Die Schöne und das Biest nur noch schöner!

Inhalt:
Madeline wird vom Brautsucher der St. Legers aufgesucht. Sie sei auserwählt Anatole St. Legers zu heiraten. Als sie zu seiner Burg reist muss sie feststellen, dass sie nicht der Märchenprinz erwartete den sie sich ausgemalt hatte. Antole ist groß, kräftig, rau und etwas ungehobelt. Er ist ebenfalls keineswegs begeistert von seiner Frau. Sie sei viel zu zerbrechlich. Außerdem fürchtete er sich was sie tun würde wenn sie von seinen dunklen Mächten erfährt.

Meinung:
Ich hatte auf Grund des Covers und des Standortes im Fantasyregal etwas völlig anderes erwartet. Also Fantasy ist nur ein winzig kleiner Teil dieses Buches. Es ist vielmehr eine richtig tolle Liebesgeschichte von zwei Menschen, die sich nach Liebe sehnen aber durch ihre unterschiedlichen Vorstellungen und Vergangenheit immer wieder missverstehen. Um diese Missverständnisse geht es im gesamten Buch.

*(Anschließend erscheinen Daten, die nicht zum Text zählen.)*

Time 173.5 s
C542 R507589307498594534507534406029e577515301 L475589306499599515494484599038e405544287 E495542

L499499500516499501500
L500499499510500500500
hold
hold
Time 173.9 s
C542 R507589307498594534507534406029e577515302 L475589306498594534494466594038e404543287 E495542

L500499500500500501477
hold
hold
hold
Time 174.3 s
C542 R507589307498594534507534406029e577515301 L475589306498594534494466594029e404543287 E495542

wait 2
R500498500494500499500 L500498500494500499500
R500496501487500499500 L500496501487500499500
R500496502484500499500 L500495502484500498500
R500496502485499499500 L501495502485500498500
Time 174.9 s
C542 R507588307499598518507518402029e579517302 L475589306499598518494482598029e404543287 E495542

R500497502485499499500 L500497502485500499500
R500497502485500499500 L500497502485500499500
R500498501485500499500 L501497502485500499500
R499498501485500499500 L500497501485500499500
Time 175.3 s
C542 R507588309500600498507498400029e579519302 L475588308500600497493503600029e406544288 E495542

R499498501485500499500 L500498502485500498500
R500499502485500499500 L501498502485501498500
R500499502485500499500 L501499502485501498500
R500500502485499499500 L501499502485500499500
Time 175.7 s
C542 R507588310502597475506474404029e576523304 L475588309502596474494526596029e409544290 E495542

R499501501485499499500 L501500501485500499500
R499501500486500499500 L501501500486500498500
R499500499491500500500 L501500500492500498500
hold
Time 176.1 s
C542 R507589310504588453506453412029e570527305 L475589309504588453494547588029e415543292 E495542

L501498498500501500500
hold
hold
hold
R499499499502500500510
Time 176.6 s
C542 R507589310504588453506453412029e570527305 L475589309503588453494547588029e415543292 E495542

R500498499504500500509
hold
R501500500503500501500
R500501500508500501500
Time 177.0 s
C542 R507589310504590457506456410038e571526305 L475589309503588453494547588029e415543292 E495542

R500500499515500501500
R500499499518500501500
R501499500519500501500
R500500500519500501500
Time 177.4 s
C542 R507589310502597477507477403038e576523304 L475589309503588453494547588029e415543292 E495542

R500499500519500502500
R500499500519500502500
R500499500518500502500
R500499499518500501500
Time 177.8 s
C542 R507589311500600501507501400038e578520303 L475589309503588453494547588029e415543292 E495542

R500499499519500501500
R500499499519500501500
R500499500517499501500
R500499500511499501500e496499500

Nur langsam erkennt Madeline, dass sich hinter dem Raubein ein sanftmütiger Mann der durch seine harte, grausame Kindheit zu dem Mann geworden ist der er ist. Antalole hat nie Liebe erfahren und stellt sich daher sehr ungeschickt an mit seiner Braut. Madeline dagegen ist unaufgeklärt und hat keine Ahnung was zu einer Ehe gehört. Sie stellt ständig Fragen und versucht Antworten in Büchern zu finden. Leider gibt es nun mal nicht auf alle Frage eine Antwort in Büchern und somit kommt es zu den vielen Missverständnissen.
Das Buch ist der beste Liebesroman den ich je gelesen habe. Er ist (meiner Meinung nach) nicht kitschig, spannend, interessant (die ganze St. Legerfamilie ist der Wahnsinn mit ihren übersinnlichen Fähigkeiten) und die Erotik kommt nicht zu kurz ist aber nicht bis ins kleinste Detail/obszön beschrieben, wie in vielen anderen Büchern.
Es ist wie ein Märchen wenn man es liest. Es hat sehr viel von "Die Schöne und das Biest". Gerade zum Ende hin wir es auch noch richtig spannend.
Schade, dass das trügerische Cover die falschen Leser anzieht, die dann meist enttäuscht sein werden.
An manchen Stellen im Buch musste ich sogar lachen, da es so lustig geschrieben war.

Lesergruppe:
Frauen, eindeutig Frauen! Fantasy spielt in dem Buch kaum eine Rolle. Man bezeichnet dieses Buch wohl als Fantasy weil Anatole und seine Verwandten gewisse Zauberkräfte haben. In der heutigen Zeit erwartet man aber etwas ganz anderes wenn man ein Fantasybuch liest.
Märchenliebhaber sind mit diesem Buch gut bedient, so lange es nicht abschreckt, dass das Hauptthema des Buches die Liebe ist.

Fazit:
Die beste Liebesgeschichte, die ich je gelesen habe.